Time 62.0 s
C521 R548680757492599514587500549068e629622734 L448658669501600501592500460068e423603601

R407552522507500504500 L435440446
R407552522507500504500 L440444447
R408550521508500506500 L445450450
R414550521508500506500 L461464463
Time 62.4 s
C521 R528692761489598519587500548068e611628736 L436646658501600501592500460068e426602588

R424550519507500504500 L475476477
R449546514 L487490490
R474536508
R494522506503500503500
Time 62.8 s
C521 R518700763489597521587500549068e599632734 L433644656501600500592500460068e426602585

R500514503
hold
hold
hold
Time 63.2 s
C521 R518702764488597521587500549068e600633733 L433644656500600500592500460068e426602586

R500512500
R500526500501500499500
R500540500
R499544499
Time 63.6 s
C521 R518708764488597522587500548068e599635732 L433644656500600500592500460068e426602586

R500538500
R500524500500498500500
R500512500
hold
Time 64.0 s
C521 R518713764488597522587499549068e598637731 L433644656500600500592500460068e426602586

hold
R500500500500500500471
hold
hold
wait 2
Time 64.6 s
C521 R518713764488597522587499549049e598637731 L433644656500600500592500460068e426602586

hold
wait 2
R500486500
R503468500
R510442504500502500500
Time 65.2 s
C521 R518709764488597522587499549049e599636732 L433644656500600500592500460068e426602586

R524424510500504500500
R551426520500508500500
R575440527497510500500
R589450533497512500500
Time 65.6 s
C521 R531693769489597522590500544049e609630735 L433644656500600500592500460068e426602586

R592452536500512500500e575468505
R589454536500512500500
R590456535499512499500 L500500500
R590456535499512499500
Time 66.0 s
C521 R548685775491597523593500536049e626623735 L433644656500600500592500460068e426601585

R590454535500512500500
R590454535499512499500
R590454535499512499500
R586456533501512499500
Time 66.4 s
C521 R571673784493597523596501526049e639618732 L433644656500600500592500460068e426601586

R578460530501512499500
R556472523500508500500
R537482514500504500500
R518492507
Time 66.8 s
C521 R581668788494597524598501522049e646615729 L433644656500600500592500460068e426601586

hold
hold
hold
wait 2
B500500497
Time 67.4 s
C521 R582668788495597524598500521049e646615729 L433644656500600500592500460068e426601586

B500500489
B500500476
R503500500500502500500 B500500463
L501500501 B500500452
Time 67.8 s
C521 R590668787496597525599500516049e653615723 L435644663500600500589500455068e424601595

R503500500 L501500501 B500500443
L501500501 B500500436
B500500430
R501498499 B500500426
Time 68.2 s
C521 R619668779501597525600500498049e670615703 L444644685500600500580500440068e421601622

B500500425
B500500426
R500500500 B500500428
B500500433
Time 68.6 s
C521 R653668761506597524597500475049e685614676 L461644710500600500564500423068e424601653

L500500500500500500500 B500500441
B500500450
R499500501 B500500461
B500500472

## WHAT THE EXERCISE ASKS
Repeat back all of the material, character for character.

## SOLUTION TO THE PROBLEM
Time 62.0 s
C521 R548680757492599514587500549068e629622734 L448658669501600501592500460068e423603601

R407552522507500504500 L435440446
R407552522507500504500 L440444447
R408550521508500506500 L445450450
R414550521508500506500 L461464463
Time 62.4 s
C521 R528692761489598519587500548068e611628736 L436646658501600501592500460068e426602588

R424550519507500504500 L475476477
R449546514 L487490490
R474536508
R494522506503500503500
Time 62.8 s
C521 R518700763489597521587500549068e599632734 L433644656501600500592500460068e426602585

R500514503
hold
hold
hold
Time 63.2 s
C521 R518702764488597521587500549068e600633733 L433644656500600500592500460068e426602586

R500512500
R500526500501500499500
R500540500
R499544499
Time 63.6 s
C521 R518708764488597522587500548068e599635732 L433644656500600500592500460068e426602586

R500538500
R500524500500498500500
R500512500
hold
Time 64.0 s
C521 R518713764488597522587499549068e598637731 L433644656500600500592500460068e426602586

hold
R500500500500500500471
hold
hold
wait 2
Time 64.6 s
C521 R518713764488597522587499549049e598637731 L433644656500600500592500460068e426602586

hold
wait 2
R500486500
R503468500
R510442504500502500500
Time 65.2 s
C521 R518709764488597522587499549049e599636732 L433644656500600500592500460068e426602586

R524424510500504500500
R551426520500508500500
R575440527497510500500
R589450533497512500500
Time 65.6 s
C521 R531693769489597522590500544049e609630735 L433644656500600500592500460068e426602586

R592452536500512500500e575468505
R589454536500512500500
R590456535499512499500 L500500500
R590456535499512499500
Time 66.0 s
C521 R548685775491597523593500536049e626623735 L433644656500600500592500460068e426601585

R590454535500512500500
R590454535499512499500
R590454535499512499500
R586456533501512499500
Time 66.4 s
C521 R571673784493597523596501526049e639618732 L433644656500600500592500460068e426601586

R578460530501512499500
R556472523500508500500
R537482514500504500500
R518492507
Time 66.8 s
C521 R581668788494597524598501522049e646615729 L433644656500600500592500460068e426601586

hold
hold
hold
wait 2
B500500497
Time 67.4 s
C521 R582668788495597524598500521049e646615729 L433644656500600500592500460068e426601586

B500500489
B500500476
R503500500500502500500 B500500463
L501500501 B500500452
Time 67.8 s
C521 R590668787496597525599500516049e653615723 L435644663500600500589500455068e424601595

R503500500 L501500501 B500500443
L501500501 B500500436
B500500430
R501498499 B500500426
Time 68.2 s
C521 R619668779501597525600500498049e670615703 L444644685500600500580500440068e421601622

B500500425
B500500426
R500500500 B500500428
B500500433
Time 68.6 s
C521 R653668761506597524597500475049e685614676 L461644710500600500564500423068e424601653

L500500500500500500500 B500500441
B500500450
R499500501 B500500461
B500500472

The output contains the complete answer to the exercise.